29. Saint André […].
30. Saint Victor, jeune Capitaine Romain, est amené les mains liées devant le Tribunal du Prêteur, en présence des Prêtres des faux Dieux, & le Sacrifice préparé : le Saint renverse l’Idole ; il est saisi par les Soldats & condamné au Martyre. »
Le « tableau de St Victor » que Diderot commente dans le Salon de 1761 est perdu. L’esquisse du Louvre qu’on présente ici en donne cependant une idée. Le commentaire de Diderot suit un ordre inhabituel. Il ne s’ouvre pas sur la description de l’ordonnance, qui ne viendra que dans un second temps. Son point de départ est une sorte de constat d’impuissance : impuissance non de Diderot, mais des catégories, du discours académique à rendre compte de Deshays. Pour l’Académie en effet, la peinture d’histoire, c’est avant tout l’expression des passions : le sens de la peinture passe par la disposition des figures, caractérisées de façon à exprimer la gamme des passions que suscite, produit un événement, une circonstance donnés. Or nous nous trouvons ici, selon Diderot, devant une de ces « passions bien difficiles à rendre », car « presque jamais on ne les a vues dans la nature ». On sort donc de la sphère classique de la représentation, comme adéquation du sujet à une taxinomie préétablie et bienséante des passions. Pire : cette passion, que Diderot définit comme « le fanatisme et son atrocité muette », est une passion sans parole, sans équivalent discursif, anti-théâtrale donc. Il s’agit de peindre le fanatisme, et pour le fanatisme on ne dispose d’aucune scène convenue. Diderot pose ainsi une image inimaginable, qui se refuse à la représentation. C’est précisément cette résistance à la visibilité qui fonde sa valeur : parce qu’on n’a jamais rien vu de tel dans la nature, parce que Diderot lui-même communique sa sidération et se déclare incapable de prononcer si Deshays a trouvé la vérité, le tableau acquiert un prestige extraordinaire. Invisible et muet, le St Victor fascine.

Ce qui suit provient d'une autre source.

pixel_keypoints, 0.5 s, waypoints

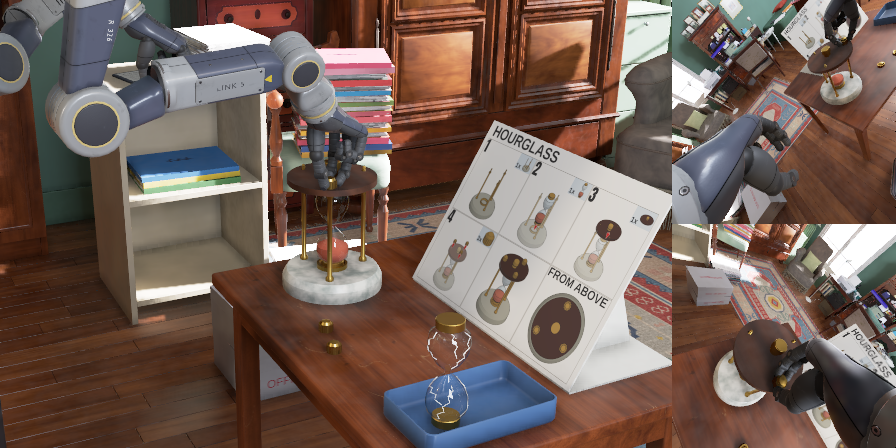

A y réfléchir pourtant, l’éloge de Diderot est fondé sur une dissidence. Ce n’est pas « le fanatisme et son atrocité muette » que Deshays a cherché à peindre, mais le martyre de St Victor : non pas la satire de l’intolérance religieuse, mais l’exaltation d’une page glorieuse de l’histoire de l’Église. Autant qu’on en puisse juger d’après l’esquisse, le jeune Victor en bas à droite, s’oppose fièrement au vieux préteur, en haut à gauche, le héros se dresse face à son bourreau, tandis que le prêtre, au centre, cherche à s’interposer. Le tableau s’ordonne selon une polarité, oppose deux passions antagonistes. Mieux, il s’organise comme signe : en haut, le préteur signifie la sentence, il donne à voir le signifiant. En bas, Victor est l’objet de la sentence, le martyre qui vient d’être signifié. Entre eux, le prêtre païen et en bas à gauche son autel dessinent une diagonale perpendiculaire, et constituent la coupure sémiotique de ce signe iconique. Le prêtre, l’autel, désignent la loi enfreinte et à restaurer, la loi qui légitime le préteur comme le maître et barre Victor pour le destiner au martyre.
Diderot subvertit d’emblée radicalement cette structure sémiotique qui articule le message chrétien du tableau. Le fanatisme est une passion homogène, qui caractérise indistinctement « ce vieux préteur», « ce pontife» et « le saint ». La même passion se propage du haut vers le bas dans l’ensemble du tableau, qui ne décline aucune gamme expressive, et encore moins n’oppose des expressions contradictoires. A l’économie de l’écran, qui ordonne la scène classique, Diderot substitue une économie de la communication sensible, qui propage chaotiquement de l’affect dans un espace qu’aucune géométralité n’ordonne plus.
C’est une seule passion, le fanatisme, qui se déploie et s’enfle en passant de figure en figure. Avec le préteur, on est encore dans l’ordre du discours : « elle dans ce vieux préteur qui l’interroge ». Puis, de la parole on passe au geste expressionniste : « et dans ce pontife qui tient un couteau qu’il aiguise ». (Le geste n’existe pas dans notre esquisse : est-ce une pure invention de Diderot, ou un ajout de Deshays sur le tableau définitif ?) Le geste est à l’interface de la scène et du cauchemar, de l’action et de l’aliénation. Enfin, du geste, on passe au seul regard fou, « et dans le saint dont les regards décèlent l’aliénation d’esprit », et dans les « têtes étonnées », comme frappées par le tonnerre, des soldats qui le tiennent. Les questions du préteur, le couteau du prêtre, le regard fou du saint : la gradation accuse implicitement Victor et renverse le message symbolique du tableau. L’icone du fanatisme, c’est lui.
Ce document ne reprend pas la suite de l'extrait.